HelloKS commented Dec 14, 2025

It's not llama3, it looks like qwen3 to me.

I checked qwen3 transformer implementation with KORMo's custom code, but Q/K Normalization does not apply on KORMo one.

image

Qwen3

        query_states = self.q_norm(self.q_proj(hidden_states).view(hidden_shape)).transpose(1, 2)
        key_states = self.k_norm(self.k_proj(hidden_states).view(hidden_shape)).transpose(1, 2)
        value_states = self.v_proj(hidden_states).view(hidden_shape).transpose(1, 2)

        cos, sin = position_embeddings
        query_states, key_states = apply_rotary_pos_emb(query_states, key_states, cos, sin)

KORMo

      query_states = self.q_proj(hidden_states)
      key_states = self.k_proj(hidden_states)
      value_states = self.v_proj(hidden_states)

        query_states = query_states.view(hidden_shape).transpose(1, 2)
        key_states = key_states.view(hidden_shape).transpose(1, 2)
        value_states = value_states.view(hidden_shape).transpose(1, 2)

        cos, sin = position_embeddings
        query_states, key_states = apply_rotary_pos_emb(query_states, key_states, cos, sin)

LLaMA

        query_states = self.q_proj(hidden_states).view(hidden_shape).transpose(1, 2)
        key_states = self.k_proj(hidden_states).view(hidden_shape).transpose(1, 2)
        value_states = self.v_proj(hidden_states).view(hidden_shape).transpose(1, 2)

        cos, sin = position_embeddings
        query_states, key_states = apply_rotary_pos_emb(query_states, key_states, cos, sin)

... And in model's paper: "The base structure followed the Llama-3 series architecture"
image

Not sure why they decided to use "KORMoForCausalLM" beside "LlamaForCausalLM" then..

@HelloKS HelloKS changed the title model : add KORMo model model: add KORMo model Dec 14, 2025
@github-actions github-actions bot added the python python script changes label Dec 14, 2025
@CISC
Copy link
Collaborator

CISC commented Dec 14, 2025

It's not llama3, it looks like qwen3 to me.
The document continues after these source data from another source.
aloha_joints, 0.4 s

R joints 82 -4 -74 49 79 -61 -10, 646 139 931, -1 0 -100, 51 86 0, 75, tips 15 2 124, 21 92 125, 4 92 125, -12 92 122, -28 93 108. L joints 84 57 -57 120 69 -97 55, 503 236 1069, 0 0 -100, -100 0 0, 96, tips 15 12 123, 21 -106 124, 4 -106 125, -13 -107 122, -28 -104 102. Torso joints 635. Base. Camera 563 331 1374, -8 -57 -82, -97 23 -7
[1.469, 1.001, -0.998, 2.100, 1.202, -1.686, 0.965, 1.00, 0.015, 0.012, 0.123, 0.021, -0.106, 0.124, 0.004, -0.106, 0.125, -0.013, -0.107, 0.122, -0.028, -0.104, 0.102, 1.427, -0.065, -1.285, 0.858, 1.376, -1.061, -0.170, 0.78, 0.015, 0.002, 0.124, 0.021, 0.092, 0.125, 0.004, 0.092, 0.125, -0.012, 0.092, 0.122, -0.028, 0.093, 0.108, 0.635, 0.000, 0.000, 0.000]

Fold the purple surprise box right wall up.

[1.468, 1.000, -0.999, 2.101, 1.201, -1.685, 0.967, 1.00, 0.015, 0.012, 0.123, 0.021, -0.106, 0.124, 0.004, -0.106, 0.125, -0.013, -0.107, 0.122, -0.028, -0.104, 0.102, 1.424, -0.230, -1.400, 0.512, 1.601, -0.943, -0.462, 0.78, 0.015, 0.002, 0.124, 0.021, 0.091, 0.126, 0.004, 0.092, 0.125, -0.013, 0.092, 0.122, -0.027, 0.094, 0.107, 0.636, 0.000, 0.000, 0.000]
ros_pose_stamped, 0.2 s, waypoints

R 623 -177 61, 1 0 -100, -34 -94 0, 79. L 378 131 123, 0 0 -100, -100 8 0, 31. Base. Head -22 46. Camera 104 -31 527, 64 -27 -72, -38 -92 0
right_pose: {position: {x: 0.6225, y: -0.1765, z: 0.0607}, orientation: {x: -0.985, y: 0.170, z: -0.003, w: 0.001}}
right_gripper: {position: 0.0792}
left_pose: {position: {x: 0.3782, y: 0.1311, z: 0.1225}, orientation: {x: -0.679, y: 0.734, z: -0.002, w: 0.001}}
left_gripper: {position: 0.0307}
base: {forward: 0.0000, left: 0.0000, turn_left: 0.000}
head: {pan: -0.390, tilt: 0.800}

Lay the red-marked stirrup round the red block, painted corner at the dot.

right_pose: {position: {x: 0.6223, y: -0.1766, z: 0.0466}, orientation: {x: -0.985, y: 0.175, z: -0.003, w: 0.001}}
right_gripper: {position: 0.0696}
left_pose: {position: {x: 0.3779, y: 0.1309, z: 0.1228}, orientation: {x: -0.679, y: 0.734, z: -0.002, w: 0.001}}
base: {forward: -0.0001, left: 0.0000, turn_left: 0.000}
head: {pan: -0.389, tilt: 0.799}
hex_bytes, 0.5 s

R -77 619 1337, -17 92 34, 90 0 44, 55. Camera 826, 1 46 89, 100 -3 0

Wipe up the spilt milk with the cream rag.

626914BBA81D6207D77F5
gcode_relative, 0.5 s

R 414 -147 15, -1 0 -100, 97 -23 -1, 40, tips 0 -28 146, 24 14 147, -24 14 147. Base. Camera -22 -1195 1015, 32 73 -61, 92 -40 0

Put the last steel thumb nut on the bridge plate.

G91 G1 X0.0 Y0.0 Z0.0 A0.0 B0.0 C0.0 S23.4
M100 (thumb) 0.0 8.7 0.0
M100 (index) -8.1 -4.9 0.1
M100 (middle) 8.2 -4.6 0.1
I checked qwen3 transformer implementation with KORMo's custom code, but Q/K Normalization does not apply on KORMo one.

Right, so probably qwen2 then.

... And in model's paper: "The base structure followed the Llama-3 series architecture"

It's a bit of an odd statement.

Not sure why they decided to use "KORMoForCausalLM" beside "LlamaForCausalLM" then..

That is indeed the weirdest thing of all, there's nothing there warranting a new arch.

@CISC
Copy link
Collaborator

CISC commented Dec 14, 2025

I suggest trying to move this to qwen2, the pre-tokenizer certainly is qwen2, and the chat template is almost identical to qwen's as well...

@HelloKS
Copy link
Contributor Author

HelloKS commented Dec 14, 2025

I suggest trying to move this to qwen2, the pre-tokenizer certainly is qwen2, and the chat template is almost identical to qwen's as well...

It doesn't even have sliding window attention(SWA) like Qwen2 as per it's "custom" modeling code. (which just look like copy & pasted from llama codes from what I see)

Not sure about tokenizer tho.
Update: I checked Qwen3, LLaMA 3.1, and KORMo one and pretokenizer regex and it's configs are identical

  "pre_tokenizer": {
    "type": "Sequence",
    "pretokenizers": [
      {
        "type": "Split",
        "pattern": {
          "Regex": "(?i:'s|'t|'re|'ve|'m|'ll|'d)|[^\\r\\n\\p{L}\\p{N}]?\\p{L}+|\\p{N}| ?[^\\s\\p{L}\\p{N}]+[\\r\\n]*|\\s*[\\r\\n]+|\\s+(?!\\S)|\\s+"
        },
        "behavior": "Isolated",
        "invert": false
      },
      {
        "type": "ByteLevel",
        "add_prefix_space": false,
        "trim_offsets": false,
        "use_regex": false
      }
    ]
  },

It seems they:

  • Took LLaMA Architecture
  • Optimized tokenizer a bit for Korean and English only
  • "Hardcode" some config from llama's modeling code
  • Tried something with FA3 implementation, but they never started
  • Changed tensor name for some reason
  • they just slapped "KORMoForCausalLM" instead standard llama one.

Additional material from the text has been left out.